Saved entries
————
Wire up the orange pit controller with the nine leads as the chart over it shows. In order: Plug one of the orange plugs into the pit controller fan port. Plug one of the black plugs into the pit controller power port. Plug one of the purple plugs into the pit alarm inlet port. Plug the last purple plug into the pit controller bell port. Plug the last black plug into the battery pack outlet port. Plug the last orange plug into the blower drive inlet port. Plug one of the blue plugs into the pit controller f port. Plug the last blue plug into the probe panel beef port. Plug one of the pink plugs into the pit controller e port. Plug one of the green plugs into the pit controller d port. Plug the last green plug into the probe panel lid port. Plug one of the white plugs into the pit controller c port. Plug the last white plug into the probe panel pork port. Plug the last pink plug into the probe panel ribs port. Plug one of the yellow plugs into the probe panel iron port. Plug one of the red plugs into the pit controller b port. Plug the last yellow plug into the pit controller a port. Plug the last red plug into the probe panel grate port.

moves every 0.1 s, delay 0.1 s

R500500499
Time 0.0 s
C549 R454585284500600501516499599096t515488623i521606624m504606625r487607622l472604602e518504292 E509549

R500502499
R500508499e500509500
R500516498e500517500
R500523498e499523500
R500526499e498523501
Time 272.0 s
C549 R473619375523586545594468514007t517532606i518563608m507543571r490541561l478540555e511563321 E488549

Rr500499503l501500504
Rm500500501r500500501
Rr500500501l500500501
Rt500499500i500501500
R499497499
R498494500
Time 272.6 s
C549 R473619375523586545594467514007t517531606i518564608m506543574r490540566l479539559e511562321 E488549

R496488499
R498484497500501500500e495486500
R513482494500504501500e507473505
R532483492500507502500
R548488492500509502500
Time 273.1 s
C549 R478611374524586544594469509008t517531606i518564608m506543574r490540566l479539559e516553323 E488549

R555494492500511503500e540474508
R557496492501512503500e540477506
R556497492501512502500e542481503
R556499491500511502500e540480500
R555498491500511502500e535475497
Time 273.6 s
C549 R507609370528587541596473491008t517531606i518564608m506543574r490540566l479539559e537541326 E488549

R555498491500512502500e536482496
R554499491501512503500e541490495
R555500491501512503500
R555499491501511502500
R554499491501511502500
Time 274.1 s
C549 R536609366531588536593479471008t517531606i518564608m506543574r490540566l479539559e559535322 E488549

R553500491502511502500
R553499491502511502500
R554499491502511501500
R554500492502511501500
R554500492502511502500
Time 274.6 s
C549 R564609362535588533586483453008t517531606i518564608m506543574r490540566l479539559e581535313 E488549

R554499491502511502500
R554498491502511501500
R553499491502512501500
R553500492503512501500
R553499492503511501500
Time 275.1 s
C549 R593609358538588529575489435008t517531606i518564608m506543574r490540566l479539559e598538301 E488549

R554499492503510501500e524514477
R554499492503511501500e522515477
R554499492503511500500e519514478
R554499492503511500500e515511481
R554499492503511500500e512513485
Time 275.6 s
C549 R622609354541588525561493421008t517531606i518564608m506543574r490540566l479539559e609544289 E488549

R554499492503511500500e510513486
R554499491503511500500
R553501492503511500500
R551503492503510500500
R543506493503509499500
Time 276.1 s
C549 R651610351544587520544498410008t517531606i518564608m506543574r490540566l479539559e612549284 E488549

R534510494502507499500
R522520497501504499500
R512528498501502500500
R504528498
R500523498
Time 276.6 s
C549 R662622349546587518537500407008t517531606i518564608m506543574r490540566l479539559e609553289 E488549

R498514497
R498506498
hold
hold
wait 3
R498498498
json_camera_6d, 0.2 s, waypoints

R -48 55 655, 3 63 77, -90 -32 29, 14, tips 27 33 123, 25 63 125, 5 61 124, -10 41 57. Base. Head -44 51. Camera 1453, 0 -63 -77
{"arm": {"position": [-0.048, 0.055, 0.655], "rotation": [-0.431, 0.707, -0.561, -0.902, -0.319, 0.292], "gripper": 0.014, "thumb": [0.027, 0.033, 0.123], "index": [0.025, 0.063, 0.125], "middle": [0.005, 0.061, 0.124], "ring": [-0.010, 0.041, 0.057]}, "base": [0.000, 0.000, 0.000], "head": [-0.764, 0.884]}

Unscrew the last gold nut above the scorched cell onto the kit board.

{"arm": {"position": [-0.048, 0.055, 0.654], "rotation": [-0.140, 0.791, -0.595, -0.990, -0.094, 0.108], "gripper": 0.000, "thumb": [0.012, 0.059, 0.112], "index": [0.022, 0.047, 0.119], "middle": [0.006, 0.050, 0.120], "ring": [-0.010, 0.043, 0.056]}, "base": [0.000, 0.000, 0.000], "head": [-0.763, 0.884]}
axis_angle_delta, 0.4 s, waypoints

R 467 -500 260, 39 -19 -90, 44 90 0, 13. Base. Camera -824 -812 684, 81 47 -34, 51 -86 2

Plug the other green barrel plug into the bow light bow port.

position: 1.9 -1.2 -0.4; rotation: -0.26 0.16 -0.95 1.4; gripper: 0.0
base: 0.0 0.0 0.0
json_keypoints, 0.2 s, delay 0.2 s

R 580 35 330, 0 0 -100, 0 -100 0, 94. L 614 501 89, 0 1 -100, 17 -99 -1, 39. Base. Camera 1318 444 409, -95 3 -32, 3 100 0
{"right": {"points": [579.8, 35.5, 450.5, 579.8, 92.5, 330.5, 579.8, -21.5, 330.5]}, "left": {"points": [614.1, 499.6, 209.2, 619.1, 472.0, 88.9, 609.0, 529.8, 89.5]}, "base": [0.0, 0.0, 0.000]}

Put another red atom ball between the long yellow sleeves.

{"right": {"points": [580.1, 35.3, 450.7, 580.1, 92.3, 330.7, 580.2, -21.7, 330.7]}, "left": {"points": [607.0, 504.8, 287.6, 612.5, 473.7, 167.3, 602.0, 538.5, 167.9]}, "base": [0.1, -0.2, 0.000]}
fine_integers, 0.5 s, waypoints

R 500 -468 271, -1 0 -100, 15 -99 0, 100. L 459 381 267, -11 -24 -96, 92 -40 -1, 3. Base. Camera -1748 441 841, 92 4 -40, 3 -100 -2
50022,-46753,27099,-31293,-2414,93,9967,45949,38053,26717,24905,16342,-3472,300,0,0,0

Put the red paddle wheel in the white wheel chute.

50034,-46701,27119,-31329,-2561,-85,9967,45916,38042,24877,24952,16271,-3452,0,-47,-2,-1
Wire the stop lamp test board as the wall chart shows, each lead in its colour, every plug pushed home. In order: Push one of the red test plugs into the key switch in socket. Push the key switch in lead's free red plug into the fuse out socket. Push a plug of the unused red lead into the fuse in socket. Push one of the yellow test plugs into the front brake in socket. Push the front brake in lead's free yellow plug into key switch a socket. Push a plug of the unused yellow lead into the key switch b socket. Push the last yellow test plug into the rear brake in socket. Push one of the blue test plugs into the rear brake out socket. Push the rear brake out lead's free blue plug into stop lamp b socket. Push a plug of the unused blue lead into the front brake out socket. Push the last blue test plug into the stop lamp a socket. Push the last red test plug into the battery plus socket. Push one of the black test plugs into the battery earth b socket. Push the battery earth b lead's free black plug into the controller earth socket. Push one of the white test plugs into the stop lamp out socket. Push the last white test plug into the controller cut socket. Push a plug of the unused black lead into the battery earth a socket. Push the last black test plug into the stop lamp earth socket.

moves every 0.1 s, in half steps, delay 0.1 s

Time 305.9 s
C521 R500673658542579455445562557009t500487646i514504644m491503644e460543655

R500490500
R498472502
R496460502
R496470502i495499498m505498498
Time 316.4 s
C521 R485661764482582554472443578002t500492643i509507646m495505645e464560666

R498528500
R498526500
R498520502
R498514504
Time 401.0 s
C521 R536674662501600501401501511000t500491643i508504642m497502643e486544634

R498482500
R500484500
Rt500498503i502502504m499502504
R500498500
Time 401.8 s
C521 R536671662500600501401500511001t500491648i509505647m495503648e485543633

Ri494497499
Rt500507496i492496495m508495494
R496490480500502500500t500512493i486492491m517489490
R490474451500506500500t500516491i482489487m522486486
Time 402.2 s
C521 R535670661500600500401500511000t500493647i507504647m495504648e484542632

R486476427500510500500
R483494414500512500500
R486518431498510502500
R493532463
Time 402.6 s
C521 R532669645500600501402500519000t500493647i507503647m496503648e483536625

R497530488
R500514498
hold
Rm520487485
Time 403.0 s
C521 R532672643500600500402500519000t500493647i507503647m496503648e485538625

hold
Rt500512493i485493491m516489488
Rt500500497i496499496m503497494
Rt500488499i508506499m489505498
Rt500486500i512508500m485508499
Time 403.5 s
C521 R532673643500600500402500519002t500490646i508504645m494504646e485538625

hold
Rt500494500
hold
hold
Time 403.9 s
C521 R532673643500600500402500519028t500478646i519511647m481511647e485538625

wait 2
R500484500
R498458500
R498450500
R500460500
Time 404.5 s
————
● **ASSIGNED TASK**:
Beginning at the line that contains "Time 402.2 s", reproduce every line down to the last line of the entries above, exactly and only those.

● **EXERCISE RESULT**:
Time 402.2 s
C521 R535670661500600500401500511000t500493647i507504647m495504648e484542632

R486476427500510500500
R483494414500512500500
R486518431498510502500
R493532463
Time 402.6 s
C521 R532669645500600501402500519000t500493647i507503647m496503648e483536625

R497530488
R500514498
hold
Rm520487485
Time 403.0 s
C521 R532672643500600500402500519000t500493647i507503647m496503648e485538625

hold
Rt500512493i485493491m516489488
Rt500500497i496499496m503497494
Rt500488499i508506499m489505498
Rt500486500i512508500m485508499
Time 403.5 s
C521 R532673643500600500402500519002t500490646i508504645m494504646e485538625

hold
Rt500494500
hold
hold
Time 403.9 s
C521 R532673643500600500402500519028t500478646i519511647m481511647e485538625

wait 2
R500484500
R498458500
R498450500
R500460500
Time 404.5 s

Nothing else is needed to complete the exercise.